Clutch size was strongly correlated with absolute latitude (r = 0.66, n = 453 at the population level; r = 0.69, n = 333 at the species level for all species; r = 0.68, n = 229 at the species level for species entering analyses; clutch size log10-transformed). To avoid collinearity of predictors, we fit two sets of models. One set with latitude without clutch size and the other with both latitude and clutch size included. When studying geographic effects of latitude, we used three strategies. First, we fitted absolute latitude as a predictor, because many life-history traits change systematically with increasing distance from the equator in birds [15, 16]. Second, we also fitted an interaction of absolute latitude with hemisphere (northern vs. southern) to find out whether the slope of latitudinal effect differed between the hemispheres. This interaction was, however, never statistically significant and thus we omitted it from all models. Third, tropical, southern temperate, and northern temperate birds (delimited by 23.5°N and 23.5°S) often differ in their life histories and behavior [8, 36, 37]. We thus also fitted latitudinal band (northern temperate, tropical, southern temperate) as a predictor in our models that excluded absolute latitude.

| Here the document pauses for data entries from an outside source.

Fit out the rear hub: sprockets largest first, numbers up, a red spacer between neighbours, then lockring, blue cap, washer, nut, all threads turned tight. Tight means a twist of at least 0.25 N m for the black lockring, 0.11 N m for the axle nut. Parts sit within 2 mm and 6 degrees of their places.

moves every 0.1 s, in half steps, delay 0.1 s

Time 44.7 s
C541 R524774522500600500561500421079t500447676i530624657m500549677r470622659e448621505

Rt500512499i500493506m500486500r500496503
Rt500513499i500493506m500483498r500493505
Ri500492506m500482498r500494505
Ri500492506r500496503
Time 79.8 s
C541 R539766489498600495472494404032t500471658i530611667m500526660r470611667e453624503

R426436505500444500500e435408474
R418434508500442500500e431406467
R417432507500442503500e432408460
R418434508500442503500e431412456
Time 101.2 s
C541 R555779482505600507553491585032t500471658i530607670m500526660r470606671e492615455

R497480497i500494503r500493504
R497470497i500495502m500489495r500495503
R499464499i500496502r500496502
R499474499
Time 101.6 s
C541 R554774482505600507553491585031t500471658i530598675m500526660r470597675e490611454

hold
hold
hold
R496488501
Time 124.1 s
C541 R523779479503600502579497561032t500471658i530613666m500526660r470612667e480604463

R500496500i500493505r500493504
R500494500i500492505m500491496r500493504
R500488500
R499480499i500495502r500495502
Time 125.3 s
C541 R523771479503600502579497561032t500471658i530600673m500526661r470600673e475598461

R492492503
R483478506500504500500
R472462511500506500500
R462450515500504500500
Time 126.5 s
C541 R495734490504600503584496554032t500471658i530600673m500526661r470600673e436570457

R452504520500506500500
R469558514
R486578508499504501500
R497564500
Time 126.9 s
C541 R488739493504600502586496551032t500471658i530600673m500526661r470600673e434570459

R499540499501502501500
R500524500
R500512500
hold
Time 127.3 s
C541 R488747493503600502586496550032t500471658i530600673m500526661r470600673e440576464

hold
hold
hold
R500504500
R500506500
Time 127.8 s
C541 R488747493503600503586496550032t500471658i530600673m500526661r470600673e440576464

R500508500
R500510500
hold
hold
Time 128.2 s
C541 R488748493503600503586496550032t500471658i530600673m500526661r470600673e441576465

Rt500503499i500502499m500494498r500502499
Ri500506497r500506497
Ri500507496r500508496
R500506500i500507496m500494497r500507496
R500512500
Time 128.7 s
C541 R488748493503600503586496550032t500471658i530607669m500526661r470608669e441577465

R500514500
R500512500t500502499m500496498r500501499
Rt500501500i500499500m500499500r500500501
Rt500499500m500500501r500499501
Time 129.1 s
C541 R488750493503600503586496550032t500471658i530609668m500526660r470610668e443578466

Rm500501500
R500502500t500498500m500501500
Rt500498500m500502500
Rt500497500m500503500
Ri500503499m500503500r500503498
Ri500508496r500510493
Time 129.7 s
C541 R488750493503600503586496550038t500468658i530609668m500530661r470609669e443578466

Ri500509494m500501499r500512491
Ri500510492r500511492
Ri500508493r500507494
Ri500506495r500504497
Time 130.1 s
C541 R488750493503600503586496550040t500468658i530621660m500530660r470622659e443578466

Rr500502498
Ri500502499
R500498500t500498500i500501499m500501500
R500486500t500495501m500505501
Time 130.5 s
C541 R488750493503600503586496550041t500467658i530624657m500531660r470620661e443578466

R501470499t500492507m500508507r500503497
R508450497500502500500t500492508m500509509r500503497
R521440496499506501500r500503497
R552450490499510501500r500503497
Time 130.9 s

We obtained data on nestling growth and development from 456 populations of 336 species of passerines worldwide (dataset available in Additional File 3). However, in 84 populations the number of measured nestlings was not known, while in 77 populations it was lower than five. Thus, we ended up with 295 populations of 231 species where the number of measured nestlings was known and was at least five (Fig. S8 in Additional File 2). The most limiting predictor was nest predation rate, which was available for only 152 out of these 231 species and was not available in the remaining 79 species. Thus, our final sample size that was used in all analyses was 152 species, but it was usually lower due to lacking other variables (mainly growth rates and fledging values of individual traits). Scaling analyses that did not include nest predation were the only exception, because there we were able to use up to 230 species.